Physical Processes Leading to the Response of Extratropical Cyclones to Sea Surface Temperature Variations Around the Kuroshio Current

The Kuroshio Current is a western boundary current in the North Pacific Ocean and flows around the south of Japan. The path of the Kuroshio Current varies and often follows the large meander (LM) path to the south of Japan. The Kuroshio LM is associated with a cyclonic cold-core eddy, causing cold sea surface temperature (SST) anomalies. Previous studies suggested that the LM-induced SST anomalies affects the tracks and intensification of extratropical cyclones. However, our understating of dynamical processes related to the cyclone response to the LM remains limited. This study investigated physical processes related to the response of extratropical cyclones to the Kuroshio LM during winter by conducting cloud-resolving experiments. To examine the responses of the cyclones to the SST variations, we used SST distributions related to the Kuroshio LM and straight (ST) paths. We highlighted two cyclones (cases 1 and 2) moving around the south of Japan.

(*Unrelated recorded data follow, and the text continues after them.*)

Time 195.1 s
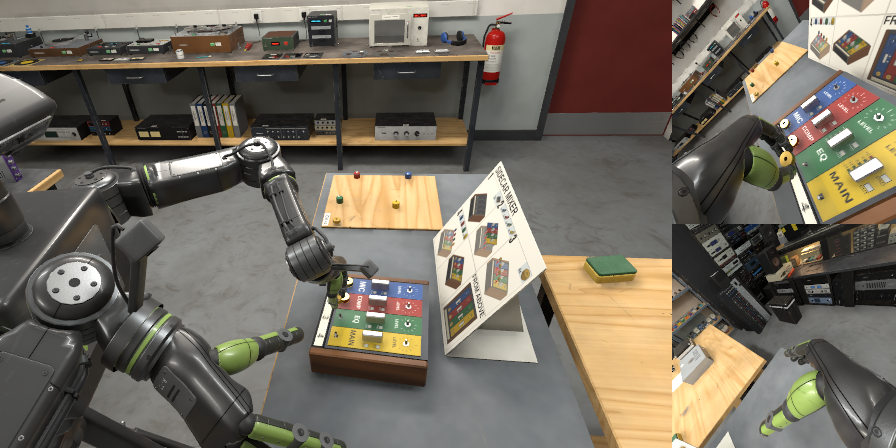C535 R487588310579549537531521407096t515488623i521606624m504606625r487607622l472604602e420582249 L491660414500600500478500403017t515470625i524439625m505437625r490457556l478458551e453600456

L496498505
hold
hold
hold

Observation showed that precipitation was enhanced near the center of the cyclone in case 1, but not in case 2, as they passed through the LM region. This suggests that the role of diabatic processes in the cyclone response to SST anomalies is different in the two cases. In cases 1 and 2, the decrease in cyclone central pressure was suppressed in the LM run compared to that in the ST run. This suppression of the pressure was more pronounced in case 1 than in case 2. In addition, when passing near the LM region, the tracks of cases 1 and 2 in the LM run were south of the tracks of cases 1 and 2 in the ST run. Baroclinic processes contributed to the cyclone responses in cases 1 and 2, while diabatic processes contributed only to those in case 1. In both cases, the SST anomalies altered the near-surface baroclinicity, thereby influencing the responses via baroclinic processes. In case 1, the SST anomalies influenced the near-surface convective instability and the associated latent heating north of its center, ultimately influencing the responses via diabatic processes. In case 2, diabatic processes hardly affected the responses because it was not accompanied by latent heating near its center. These results suggest that the diabatic response to SST anomalies becomes significant when extratropical cyclones are associated with latent heating near their centers as they pass over the LM region, and this is related to the pronounced response of cyclones to SST anomalies associated with the Kuroshio LM.